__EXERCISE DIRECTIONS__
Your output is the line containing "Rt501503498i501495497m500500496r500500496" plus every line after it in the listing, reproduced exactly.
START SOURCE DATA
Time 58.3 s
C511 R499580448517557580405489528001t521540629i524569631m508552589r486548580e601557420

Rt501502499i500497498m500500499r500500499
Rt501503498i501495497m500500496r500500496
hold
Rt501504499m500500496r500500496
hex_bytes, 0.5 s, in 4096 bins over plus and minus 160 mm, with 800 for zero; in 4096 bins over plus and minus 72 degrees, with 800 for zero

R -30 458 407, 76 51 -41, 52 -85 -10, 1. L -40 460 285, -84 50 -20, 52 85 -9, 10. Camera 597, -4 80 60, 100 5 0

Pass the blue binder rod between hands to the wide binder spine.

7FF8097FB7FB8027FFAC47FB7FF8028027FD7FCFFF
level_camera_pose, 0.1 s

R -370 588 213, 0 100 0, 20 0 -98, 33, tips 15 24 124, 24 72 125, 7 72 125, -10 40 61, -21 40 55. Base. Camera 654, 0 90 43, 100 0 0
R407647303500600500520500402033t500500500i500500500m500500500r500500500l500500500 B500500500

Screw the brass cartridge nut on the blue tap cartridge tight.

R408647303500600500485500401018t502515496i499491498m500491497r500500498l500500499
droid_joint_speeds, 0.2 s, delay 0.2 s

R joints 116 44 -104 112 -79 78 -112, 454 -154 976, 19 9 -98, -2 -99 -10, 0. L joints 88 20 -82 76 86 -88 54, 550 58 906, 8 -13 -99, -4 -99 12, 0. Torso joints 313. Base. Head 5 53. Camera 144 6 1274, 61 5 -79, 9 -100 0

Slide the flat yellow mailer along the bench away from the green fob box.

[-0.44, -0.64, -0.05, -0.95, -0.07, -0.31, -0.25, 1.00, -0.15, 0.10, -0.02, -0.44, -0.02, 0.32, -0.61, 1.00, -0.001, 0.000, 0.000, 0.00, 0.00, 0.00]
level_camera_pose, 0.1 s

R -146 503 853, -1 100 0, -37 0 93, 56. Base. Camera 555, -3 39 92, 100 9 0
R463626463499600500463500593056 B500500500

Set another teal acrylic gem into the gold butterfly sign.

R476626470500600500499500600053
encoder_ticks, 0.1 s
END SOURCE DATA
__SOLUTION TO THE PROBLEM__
Rt501503498i501495497m500500496r500500496
hold
Rt501504499m500500496r500500496
hex_bytes, 0.5 s, in 4096 bins over plus and minus 160 mm, with 800 for zero; in 4096 bins over plus and minus 72 degrees, with 800 for zero

R -30 458 407, 76 51 -41, 52 -85 -10, 1. L -40 460 285, -84 50 -20, 52 85 -9, 10. Camera 597, -4 80 60, 100 5 0

Pass the blue binder rod between hands to the wide binder spine.

7FF8097FB7FB8027FFAC47FB7FF8028027FD7FCFFF
level_camera_pose, 0.1 s

R -370 588 213, 0 100 0, 20 0 -98, 33, tips 15 24 124, 24 72 125, 7 72 125, -10 40 61, -21 40 55. Base. Camera 654, 0 90 43, 100 0 0
R407647303500600500520500402033t500500500i500500500m500500500r500500500l500500500 B500500500

Screw the brass cartridge nut on the blue tap cartridge tight.

R408647303500600500485500401018t502515496i499491498m500491497r500500498l500500499
droid_joint_speeds, 0.2 s, delay 0.2 s

R joints 116 44 -104 112 -79 78 -112, 454 -154 976, 19 9 -98, -2 -99 -10, 0. L joints 88 20 -82 76 86 -88 54, 550 58 906, 8 -13 -99, -4 -99 12, 0. Torso joints 313. Base. Head 5 53. Camera 144 6 1274, 61 5 -79, 9 -100 0

Slide the flat yellow mailer along the bench away from the green fob box.

[-0.44, -0.64, -0.05, -0.95, -0.07, -0.31, -0.25, 1.00, -0.15, 0.10, -0.02, -0.44, -0.02, 0.32, -0.61, 1.00, -0.001, 0.000, 0.000, 0.00, 0.00, 0.00]
level_camera_pose, 0.1 s

R -146 503 853, -1 100 0, -37 0 93, 56. Base. Camera 555, -3 39 92, 100 9 0
R463626463499600500463500593056 B500500500

Set another teal acrylic gem into the gold butterfly sign.

R476626470500600500499500600053
encoder_ticks, 0.1 s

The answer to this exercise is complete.